A China está prestes a realizar uma das maiores reviravoltas em sua política monetária digital.
Segundo fontes da Reuters, o país avalia permitir o uso de stablecoins lastreadas em yuan, com foco em ampliar o alcance internacional da moeda chinesa.
A proposta será discutida na Cúpula da Organização de Cooperação de Xangai (SCO), em Tianjin, e pode marcar o fim da postura restritiva adotada desde 2021. Dessa forma, Pequim busca reduzir a dependência global do dólar e fortalecer sua influência financeira na Ásia e além.
Estratégia da China para internacionalizar o yuan com stablecoins
A iniciativa surge como resposta ao avanço dos Estados Unidos na regulamentação de stablecoins. Assim sendo, o Conselho de Estado chinês deve revisar um roteiro que inclui pilotos em Hong Kong e Xangai, além de diretrizes regulatórias e metas de uso.
Em consequência, o yuan poderá competir diretamente com o dólar em liquidações comerciais e pagamentos transfronteiriços.
Hong Kong e Xangai como centros de testes
Hong Kong já lançou sua legislação de stablecoins em agosto de 2025. Sendo assim, a cidade se posiciona como laboratório para a implementação da moeda digital chinesa.
Igualmente, Xangai está construindo um centro internacional para operações com yuan digital, o que reforça seu papel estratégico na expansão da nova política.
Reversão da política de proibição
Em setembro de 2021, a China proibiu o comércio e a mineração de criptomoedas. No entanto, a nova proposta representa uma mudança radical.
Por conta disso, analistas consideram a medida como a maior reversão regulatória desde então. Inclusive, exportadores chineses já utilizam stablecoins em dólar em larga escala, o que evidencia a necessidade de alternativas locais.
Objetivos econômicos e geopolíticos da China com stablecoins
Além de fortalecer o yuan, a China busca reduzir a hegemonia do dólar nas transações digitais.
Isso levou à criação de um plano que inclui metas de uso global, controle de riscos e responsabilidades regulatórias. Como resultado, o país pretende ampliar sua presença nos mercados internacionais e consolidar o yuan como moeda de reserva.
Metas da nova política
- Expandir o uso do yuan em pagamentos internacionais.
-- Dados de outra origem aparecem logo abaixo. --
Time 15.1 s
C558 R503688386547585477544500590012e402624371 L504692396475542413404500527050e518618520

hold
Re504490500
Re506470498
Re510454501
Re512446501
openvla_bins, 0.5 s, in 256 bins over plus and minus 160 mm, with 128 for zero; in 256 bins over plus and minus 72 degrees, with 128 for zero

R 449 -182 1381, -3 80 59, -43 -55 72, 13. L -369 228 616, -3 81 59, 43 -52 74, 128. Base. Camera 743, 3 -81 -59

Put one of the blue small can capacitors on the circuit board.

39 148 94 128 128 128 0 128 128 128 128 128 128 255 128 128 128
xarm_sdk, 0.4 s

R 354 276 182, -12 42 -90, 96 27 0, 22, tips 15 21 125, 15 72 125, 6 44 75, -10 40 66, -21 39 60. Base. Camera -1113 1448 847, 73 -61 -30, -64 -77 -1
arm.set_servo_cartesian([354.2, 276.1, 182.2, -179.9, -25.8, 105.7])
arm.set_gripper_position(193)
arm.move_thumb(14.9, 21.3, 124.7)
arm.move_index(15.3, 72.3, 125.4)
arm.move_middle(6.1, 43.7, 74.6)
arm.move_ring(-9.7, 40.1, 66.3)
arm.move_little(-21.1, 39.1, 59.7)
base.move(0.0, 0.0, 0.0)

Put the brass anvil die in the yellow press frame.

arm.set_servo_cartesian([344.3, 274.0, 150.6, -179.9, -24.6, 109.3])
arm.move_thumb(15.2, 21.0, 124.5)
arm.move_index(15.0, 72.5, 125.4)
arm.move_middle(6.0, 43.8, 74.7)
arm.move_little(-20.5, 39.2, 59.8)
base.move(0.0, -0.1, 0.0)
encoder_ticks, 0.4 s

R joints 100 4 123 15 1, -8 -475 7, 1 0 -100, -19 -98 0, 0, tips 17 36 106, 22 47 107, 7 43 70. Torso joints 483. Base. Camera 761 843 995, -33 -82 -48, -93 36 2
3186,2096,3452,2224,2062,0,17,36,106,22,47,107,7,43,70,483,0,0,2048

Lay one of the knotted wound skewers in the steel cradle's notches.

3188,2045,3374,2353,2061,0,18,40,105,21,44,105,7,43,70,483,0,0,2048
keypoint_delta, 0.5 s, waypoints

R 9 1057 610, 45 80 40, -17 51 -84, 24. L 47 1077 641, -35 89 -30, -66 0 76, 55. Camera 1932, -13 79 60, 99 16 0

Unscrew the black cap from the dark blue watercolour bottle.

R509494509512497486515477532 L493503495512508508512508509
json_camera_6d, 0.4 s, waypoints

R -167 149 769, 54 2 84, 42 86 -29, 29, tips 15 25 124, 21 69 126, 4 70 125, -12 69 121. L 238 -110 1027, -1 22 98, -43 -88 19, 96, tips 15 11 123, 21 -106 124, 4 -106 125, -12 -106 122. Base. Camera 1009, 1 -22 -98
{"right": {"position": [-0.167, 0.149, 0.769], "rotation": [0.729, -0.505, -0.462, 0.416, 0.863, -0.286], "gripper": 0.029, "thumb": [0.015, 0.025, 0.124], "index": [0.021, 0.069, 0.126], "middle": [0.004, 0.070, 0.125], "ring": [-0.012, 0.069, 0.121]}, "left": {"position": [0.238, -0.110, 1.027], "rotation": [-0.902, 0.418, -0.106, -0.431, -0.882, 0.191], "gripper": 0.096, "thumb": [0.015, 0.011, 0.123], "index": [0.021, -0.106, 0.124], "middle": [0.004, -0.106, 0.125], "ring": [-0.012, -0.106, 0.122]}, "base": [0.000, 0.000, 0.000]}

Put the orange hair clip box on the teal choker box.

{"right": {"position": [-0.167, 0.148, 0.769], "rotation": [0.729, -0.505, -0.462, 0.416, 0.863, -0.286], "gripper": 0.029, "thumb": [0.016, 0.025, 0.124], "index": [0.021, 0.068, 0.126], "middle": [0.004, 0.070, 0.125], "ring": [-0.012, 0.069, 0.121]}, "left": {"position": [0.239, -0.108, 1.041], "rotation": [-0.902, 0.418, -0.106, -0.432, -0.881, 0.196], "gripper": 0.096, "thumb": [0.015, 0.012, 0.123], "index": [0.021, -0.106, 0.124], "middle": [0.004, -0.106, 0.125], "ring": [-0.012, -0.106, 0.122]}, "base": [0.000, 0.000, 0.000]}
- Reduzir a dependência de moedas estrangeiras em transações digitais.
- Estabelecer diretrizes claras para emissão e uso de stablecoins.
- Fortalecer a posição da China como potência financeira global.
Dados que sustentam a mudança
Segundo o relatório RMB Tracker da Swift, o yuan ocupa a sexta posição nos pagamentos globais, com apenas 2,9% de participação.
Em contraste, o dólar representa 47,19% do volume. Devido a esse fator, a China vê nas stablecoins uma oportunidade de reverter esse cenário e ampliar sua relevância monetária.
Implicações para o mercado global de criptomoedas
A entrada da China no mercado de stablecoins pode alterar profundamente o equilíbrio de forças no setor.
Então, países como Japão e Coreia do Sul, que também desenvolvem tokens lastreados em moedas fiduciárias, devem acompanhar de perto os desdobramentos. Em resumo, a decisão chinesa pode redefinir o papel das stablecoins no comércio internacional.
Expectativas e próximos passos
- A Cúpula da SCO será palco das discussões finais sobre o plano.
- Se aprovado, o roteiro será implementado em fases, começando por Hong Kong.
- A China deve anunciar metas de uso e critérios regulatórios até o fim de 2025.
- Participantes do mercado aguardam detalhes sobre limites de aplicação e integração com o yuan digital.
Por fim, destaca-se que a China não apenas reconsidera sua posição sobre ativos digitais, mas também redefine sua estratégia monetária global. Dessa forma, o uso de stablecoins lastreadas em yuan pode se tornar um divisor de águas na disputa pela liderança financeira internacional.